Today was Corey's and my last day in
Bissau and it turned out to be long but not hard. Corey took care of
some minor tasks, finishing connecting power to the guest apartment,
testing and reviewing the battery system one last time, and training
several of the national staff in the operation and maintenance of the
power system. Oh, and Papa, the administrator, asked Corey to look
at a solar powered lantern he'd purchased that wasn't working. You
can always count on one more thing to be added to the list.
I finished fixing the new network
cable to the wall in the guest house (added to the list after we got
to Guinea-Bissau), installing a new network outlet in the
administrative office for any visitors (added to the list just two
days ago), and beginning to make sure that a spare piece of hardware exactly
mirrors the setup of the one that is online right now. A pretty
quiet day, capping off what we feel has been a very successful trip.
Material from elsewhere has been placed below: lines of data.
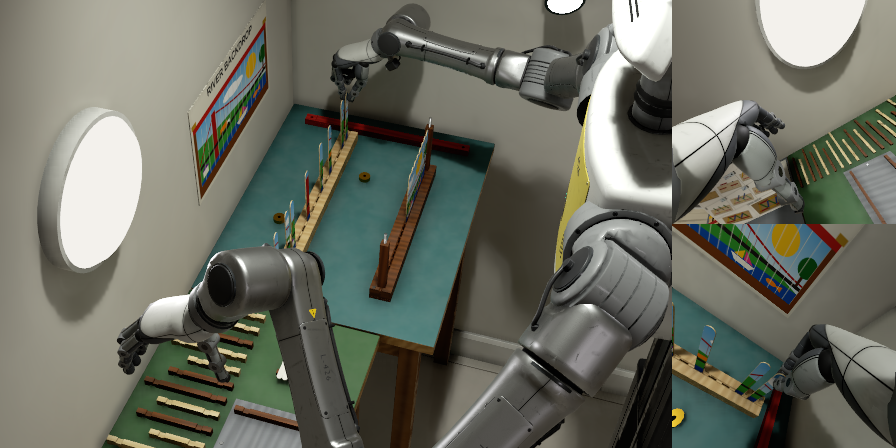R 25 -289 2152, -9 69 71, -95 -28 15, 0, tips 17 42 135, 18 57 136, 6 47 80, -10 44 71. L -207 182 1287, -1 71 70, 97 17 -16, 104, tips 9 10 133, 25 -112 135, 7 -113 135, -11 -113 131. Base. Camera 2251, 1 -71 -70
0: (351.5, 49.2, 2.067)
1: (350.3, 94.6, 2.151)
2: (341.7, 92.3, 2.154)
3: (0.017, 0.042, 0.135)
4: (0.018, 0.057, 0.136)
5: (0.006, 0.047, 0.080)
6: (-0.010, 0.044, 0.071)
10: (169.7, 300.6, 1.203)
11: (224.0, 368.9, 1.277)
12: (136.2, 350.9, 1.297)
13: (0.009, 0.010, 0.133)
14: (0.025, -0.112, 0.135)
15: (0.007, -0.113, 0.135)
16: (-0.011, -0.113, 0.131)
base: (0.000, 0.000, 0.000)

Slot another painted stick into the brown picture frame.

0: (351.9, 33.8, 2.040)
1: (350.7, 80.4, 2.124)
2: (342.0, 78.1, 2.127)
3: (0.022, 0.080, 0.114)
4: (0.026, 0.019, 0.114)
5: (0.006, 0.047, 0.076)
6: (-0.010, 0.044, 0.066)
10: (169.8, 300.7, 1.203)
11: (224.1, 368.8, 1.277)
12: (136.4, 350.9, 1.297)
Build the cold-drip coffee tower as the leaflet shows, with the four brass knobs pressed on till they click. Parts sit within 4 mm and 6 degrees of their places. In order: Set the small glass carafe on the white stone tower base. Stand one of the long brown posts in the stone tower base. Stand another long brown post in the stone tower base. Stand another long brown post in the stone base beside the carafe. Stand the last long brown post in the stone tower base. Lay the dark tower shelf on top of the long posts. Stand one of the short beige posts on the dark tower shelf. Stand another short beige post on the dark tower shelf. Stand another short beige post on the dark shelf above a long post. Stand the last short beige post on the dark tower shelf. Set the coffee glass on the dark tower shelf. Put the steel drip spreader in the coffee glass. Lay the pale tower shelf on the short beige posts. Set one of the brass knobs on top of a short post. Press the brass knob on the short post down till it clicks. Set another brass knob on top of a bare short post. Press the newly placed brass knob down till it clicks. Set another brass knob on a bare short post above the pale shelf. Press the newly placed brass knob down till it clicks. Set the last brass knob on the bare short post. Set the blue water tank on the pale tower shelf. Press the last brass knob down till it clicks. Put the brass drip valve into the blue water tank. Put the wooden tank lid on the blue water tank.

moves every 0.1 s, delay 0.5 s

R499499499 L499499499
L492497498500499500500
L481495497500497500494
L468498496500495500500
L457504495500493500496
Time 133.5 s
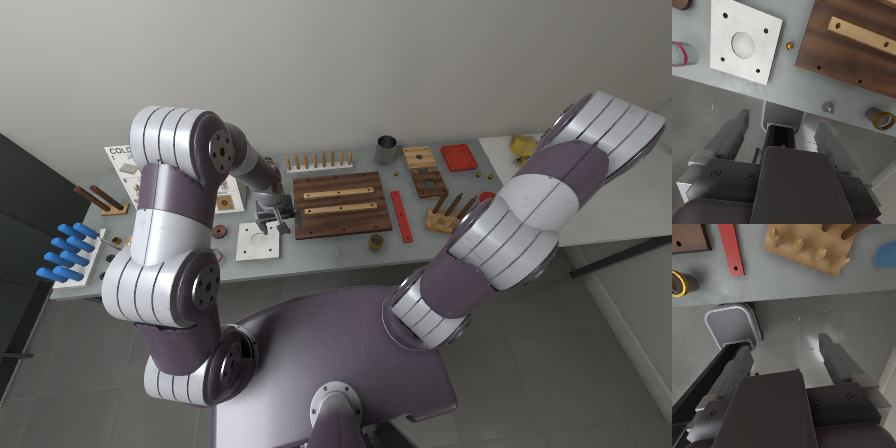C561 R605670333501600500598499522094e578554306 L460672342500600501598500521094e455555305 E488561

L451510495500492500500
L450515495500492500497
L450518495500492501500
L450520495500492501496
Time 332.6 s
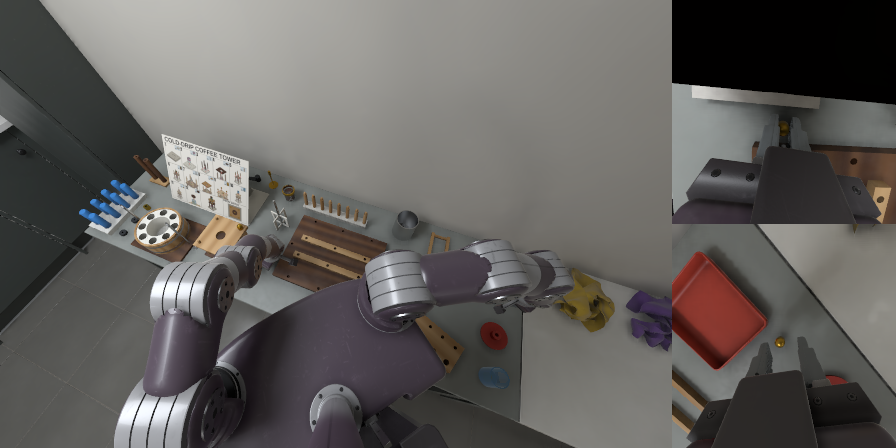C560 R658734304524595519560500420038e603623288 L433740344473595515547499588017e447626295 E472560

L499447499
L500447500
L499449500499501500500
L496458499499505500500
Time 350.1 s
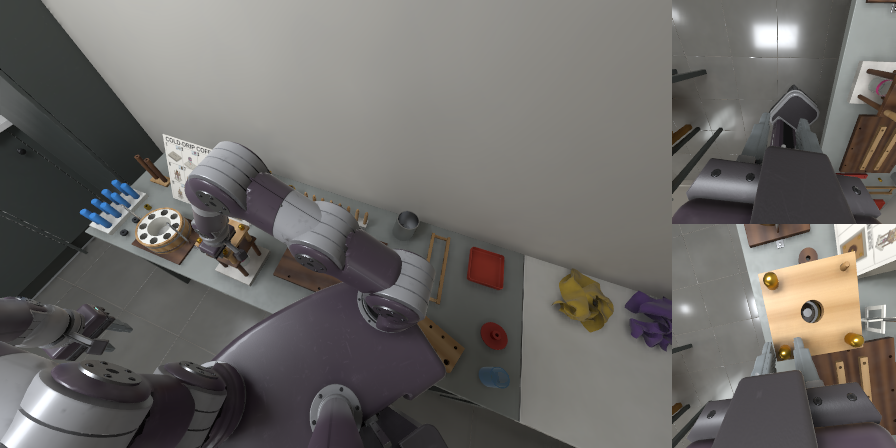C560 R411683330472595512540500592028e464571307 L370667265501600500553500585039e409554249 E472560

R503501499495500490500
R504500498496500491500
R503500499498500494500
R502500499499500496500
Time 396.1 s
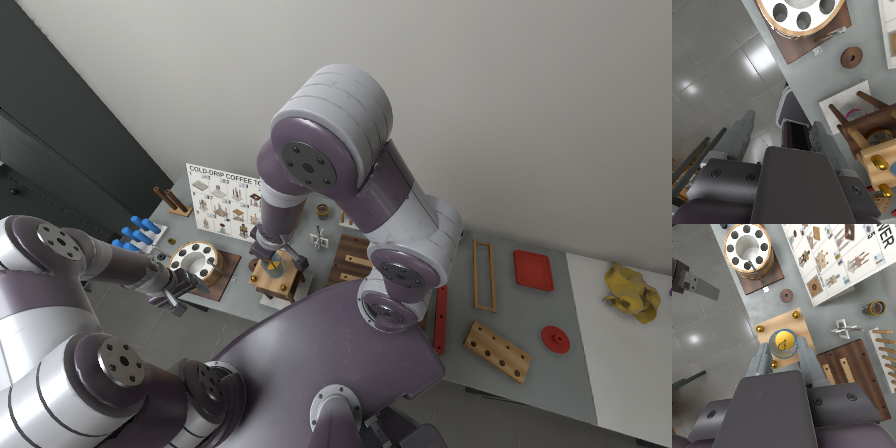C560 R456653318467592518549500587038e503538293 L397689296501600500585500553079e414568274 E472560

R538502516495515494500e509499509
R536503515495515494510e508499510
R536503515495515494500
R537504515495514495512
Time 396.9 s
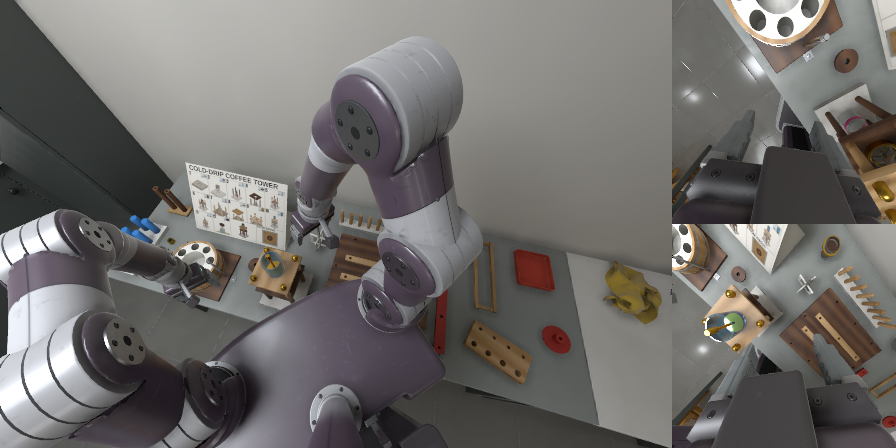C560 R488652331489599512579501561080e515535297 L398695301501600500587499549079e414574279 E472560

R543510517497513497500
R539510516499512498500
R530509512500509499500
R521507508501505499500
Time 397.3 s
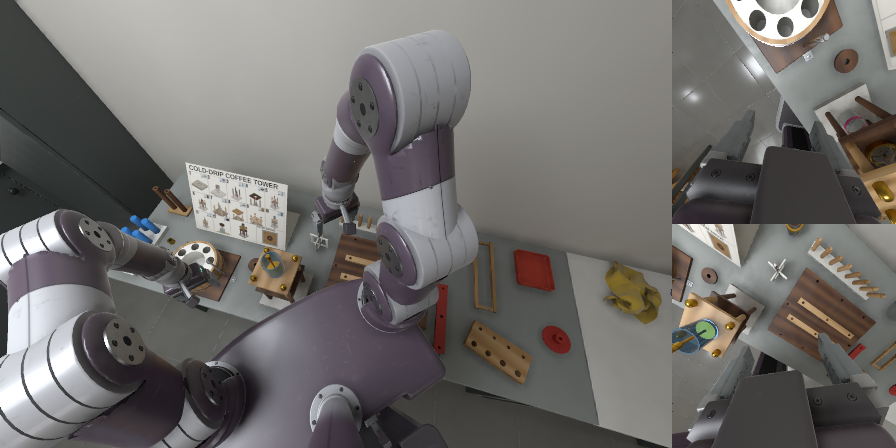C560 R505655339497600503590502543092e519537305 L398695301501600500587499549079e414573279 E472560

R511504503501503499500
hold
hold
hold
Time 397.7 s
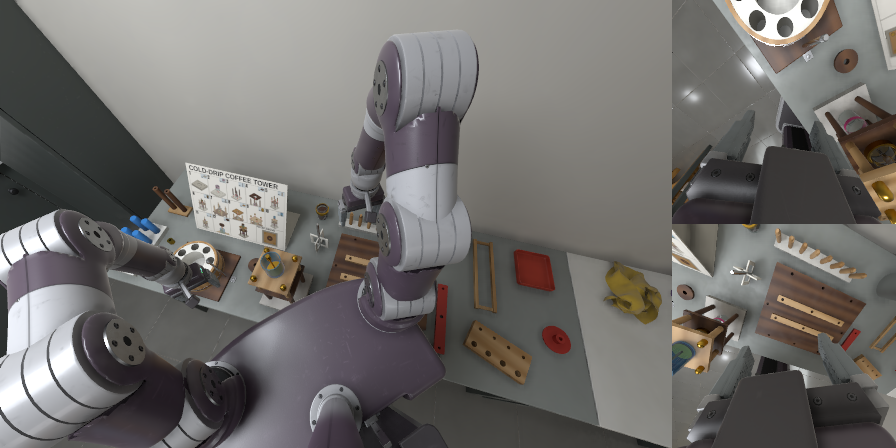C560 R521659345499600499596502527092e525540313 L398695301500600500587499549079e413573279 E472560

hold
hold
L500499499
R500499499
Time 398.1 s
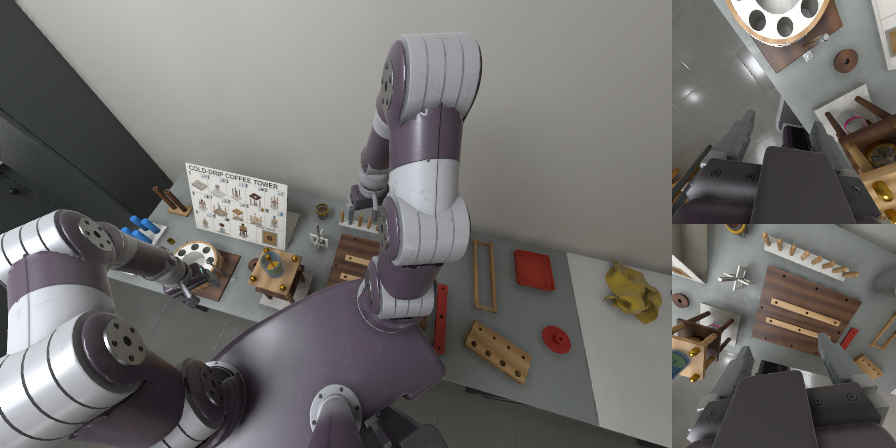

For the first time since beginning work
in Bissau, Corey and I felt able to accept an offer to go to a late
lunch (3 pm) with Sarah and Amy, two of the OneStory expats. We
hopped into one of the many taxis (which are entirely and 100% made
up of beat up Mercedes Benz painted blue with white tops) to get to
the restaurant. Afterward we walked to a corner and began another
not-to-be missed Bissau experience, riding a toca-toca (minivan
outfitted with two benches running down the sides and able to
normally carry12 people but sometimes crammed with 20). The taxi
cost 800 cfa (local currency worth about $1.60). The toca-toca cost
600 cfa so the savings aren't the point. It's the fun cramming in
with the locals and making frequent stops as the toca-toca tries to
get more fares.
Estevao and Gloria picked Corey and me
up quite late, after 7 pm. While Corey and I were still stuffed from
the late lunch, there was no stopping Estevao from having dinner.
All I had was a soda.
We ended up leaving Bissau at 8:30 pm
so it was dark. The main road, 3 lanes in each direction, is
swarming with people and therefore taxis and toca-tocas. And this
major road is pitch black which surprises anyone who saw the road
during the day. Every 20 yards or so is a lamppost with two lights
each high and hanging over the road. While some felt the lights were probably installed because the governor's mansion and
other government buildings are located at points along this road, they think the city spent all the money buying and installing the lights
but now can't afford to turn them on.
Which makes people all the harder to
see when you're driving at 45-55 mph.
Another interesting observation is that
there is never any activity (car, person, etc) at the “international
airport” when we drive by it at 9 am every day. What is more
notable is that there was not one single light on inside or outside
the airport as we drove by it tonight at 9 pm. Very interesting
considering that we'll be checking in at this same airport tomorrow
at around that time.
So, Corey and I chatted for about 20
minutes tonight about lessons learned. On my part, much of the
background about Lendem that I had been basing my plans on turned out
to be wrong or incomplete. In Bissau, I had been concerned about
being able to get a key network component in and interfacing with the
Bissau Internet provider and overcoming a language barrier if/when I
met with them. I thank God for the ability to adjust in Lendem and
for quick progress in Bissau.
I am also tremendously thankful that,
despite my inability to pick up the local language, God provided many
people in Guinea-Bissau that extended much grace to me, and some
nationals and expat missionaries who allowed their schedules to be
interrupted to act as interpreters for me. I would have accomplished
so much less and not enjoyed my time nearly as much.